CHEM 3390 2016R
Problem Set #1 ANSWERS
Friday September 25 2015 due Friday October 2 2015. 20 points total, 5 for each question.
1. For each of the circled groups, indicate the appropriate stereochemical relationship.
a.
b.
c.
d.
e.
Enantiotopic
Diastereotopic
Homotopic
Enantiotopic
Diastereotopic
2. The molecule shown is chiral. Briefly explain how this is possible. How many distinct
stereoisomers are theoretically possible for this structure?
The individual phenyl rings of the biphenyl units cannot be coplanar, so they twist about the
central C-C bond. This creates a spiral-like geometry that is chiral. There are FOUR possible
stereoisomers as shown. Structures 1 and 4 are enantiomers of one another. Their
diastereomers 2 and 3 are also enantiomers of each other.
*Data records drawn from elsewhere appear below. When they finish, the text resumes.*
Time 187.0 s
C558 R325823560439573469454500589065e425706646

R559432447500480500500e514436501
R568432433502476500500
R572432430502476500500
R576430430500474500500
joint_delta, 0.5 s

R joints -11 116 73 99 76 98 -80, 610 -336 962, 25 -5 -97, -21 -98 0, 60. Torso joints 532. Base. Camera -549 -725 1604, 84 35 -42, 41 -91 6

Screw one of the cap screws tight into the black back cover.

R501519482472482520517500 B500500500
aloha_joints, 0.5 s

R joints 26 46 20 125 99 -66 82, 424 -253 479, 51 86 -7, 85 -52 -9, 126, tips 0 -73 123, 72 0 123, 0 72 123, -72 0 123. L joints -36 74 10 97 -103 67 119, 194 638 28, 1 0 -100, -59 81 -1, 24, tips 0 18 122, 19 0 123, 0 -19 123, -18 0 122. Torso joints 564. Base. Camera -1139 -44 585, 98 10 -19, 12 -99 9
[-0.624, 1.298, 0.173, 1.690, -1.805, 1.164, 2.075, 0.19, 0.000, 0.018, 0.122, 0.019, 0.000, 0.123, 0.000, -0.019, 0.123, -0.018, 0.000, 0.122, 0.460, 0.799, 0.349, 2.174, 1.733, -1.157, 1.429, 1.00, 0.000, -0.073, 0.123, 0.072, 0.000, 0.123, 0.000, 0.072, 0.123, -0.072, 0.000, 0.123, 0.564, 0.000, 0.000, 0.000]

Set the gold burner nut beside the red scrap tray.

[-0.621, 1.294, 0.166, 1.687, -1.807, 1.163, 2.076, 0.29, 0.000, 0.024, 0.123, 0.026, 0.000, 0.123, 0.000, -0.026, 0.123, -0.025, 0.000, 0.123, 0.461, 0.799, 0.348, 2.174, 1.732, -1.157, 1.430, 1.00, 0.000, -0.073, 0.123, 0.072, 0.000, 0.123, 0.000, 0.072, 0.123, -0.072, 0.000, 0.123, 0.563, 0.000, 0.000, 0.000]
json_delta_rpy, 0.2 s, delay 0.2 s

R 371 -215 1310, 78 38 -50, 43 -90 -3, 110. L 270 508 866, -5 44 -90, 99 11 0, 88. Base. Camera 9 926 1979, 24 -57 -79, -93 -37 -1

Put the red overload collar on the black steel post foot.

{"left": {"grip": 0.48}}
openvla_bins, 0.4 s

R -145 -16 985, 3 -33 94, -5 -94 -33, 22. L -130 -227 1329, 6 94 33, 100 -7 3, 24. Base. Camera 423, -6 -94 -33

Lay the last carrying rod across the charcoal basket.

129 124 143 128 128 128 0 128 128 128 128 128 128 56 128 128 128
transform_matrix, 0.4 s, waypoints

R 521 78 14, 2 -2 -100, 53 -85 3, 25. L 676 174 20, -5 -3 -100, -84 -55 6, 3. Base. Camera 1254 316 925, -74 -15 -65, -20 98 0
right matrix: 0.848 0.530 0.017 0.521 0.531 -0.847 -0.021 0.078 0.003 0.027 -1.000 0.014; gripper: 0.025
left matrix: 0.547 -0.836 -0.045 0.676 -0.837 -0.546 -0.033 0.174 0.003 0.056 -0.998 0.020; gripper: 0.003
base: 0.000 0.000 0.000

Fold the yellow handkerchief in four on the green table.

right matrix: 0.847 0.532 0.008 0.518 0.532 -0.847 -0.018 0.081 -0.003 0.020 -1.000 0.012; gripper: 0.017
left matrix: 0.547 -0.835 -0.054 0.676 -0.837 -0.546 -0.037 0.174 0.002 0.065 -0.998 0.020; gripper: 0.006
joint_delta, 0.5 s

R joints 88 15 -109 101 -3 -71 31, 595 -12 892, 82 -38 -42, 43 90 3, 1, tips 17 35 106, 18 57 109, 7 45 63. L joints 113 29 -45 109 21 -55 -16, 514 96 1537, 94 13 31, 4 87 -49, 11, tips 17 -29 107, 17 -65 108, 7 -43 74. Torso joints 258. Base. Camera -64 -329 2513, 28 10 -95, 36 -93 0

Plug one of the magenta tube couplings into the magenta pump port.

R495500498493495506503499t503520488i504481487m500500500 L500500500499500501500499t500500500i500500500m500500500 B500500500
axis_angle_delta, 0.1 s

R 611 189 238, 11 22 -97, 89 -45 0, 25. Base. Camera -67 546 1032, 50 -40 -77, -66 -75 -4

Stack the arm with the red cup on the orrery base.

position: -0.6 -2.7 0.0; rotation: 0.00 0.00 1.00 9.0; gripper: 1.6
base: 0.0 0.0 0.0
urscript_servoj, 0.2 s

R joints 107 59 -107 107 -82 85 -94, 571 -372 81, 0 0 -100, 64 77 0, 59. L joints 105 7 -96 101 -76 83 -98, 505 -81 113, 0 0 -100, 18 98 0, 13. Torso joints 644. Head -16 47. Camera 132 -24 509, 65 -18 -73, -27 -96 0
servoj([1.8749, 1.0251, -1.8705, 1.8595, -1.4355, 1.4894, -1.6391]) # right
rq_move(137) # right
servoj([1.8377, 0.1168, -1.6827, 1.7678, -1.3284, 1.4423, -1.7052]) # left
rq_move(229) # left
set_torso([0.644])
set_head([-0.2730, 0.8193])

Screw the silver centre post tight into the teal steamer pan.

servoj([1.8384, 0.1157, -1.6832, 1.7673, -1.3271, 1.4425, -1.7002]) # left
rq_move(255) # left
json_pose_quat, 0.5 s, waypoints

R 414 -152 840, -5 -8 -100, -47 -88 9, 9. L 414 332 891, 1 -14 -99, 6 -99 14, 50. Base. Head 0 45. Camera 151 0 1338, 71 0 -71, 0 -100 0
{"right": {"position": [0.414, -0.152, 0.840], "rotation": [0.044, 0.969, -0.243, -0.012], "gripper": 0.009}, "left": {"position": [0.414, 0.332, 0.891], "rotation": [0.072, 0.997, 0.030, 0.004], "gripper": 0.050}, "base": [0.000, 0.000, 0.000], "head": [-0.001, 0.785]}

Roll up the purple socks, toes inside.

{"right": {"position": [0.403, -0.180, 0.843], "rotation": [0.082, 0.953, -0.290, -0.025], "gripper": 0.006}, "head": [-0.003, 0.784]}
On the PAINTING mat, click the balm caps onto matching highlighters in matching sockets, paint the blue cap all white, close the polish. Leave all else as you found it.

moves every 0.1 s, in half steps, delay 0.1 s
NOTE that the CH2 groups cannot be stereogenic centres!
In fact, it turned out that the barrier to rotation around the right-hand biphenyl unit was quite
small so it flipped back and forth rapidly at room temperature. Only the left-hand biphenyl unit
was configurationally stable. Thus, only a pair of enantiomers (shown as the intermediate step
in the scheme above) could be observed.
Bringmann, G.; Mühlbacher J.; Reichert, M.; Dreyer, M.; Kolz, J.; Speicher, A. J. Am. Chem. Soc.,
2004, 126, 9283–9290.
3. Use Newman projections to draw all the conformations possible for meso-2,3-butanediol.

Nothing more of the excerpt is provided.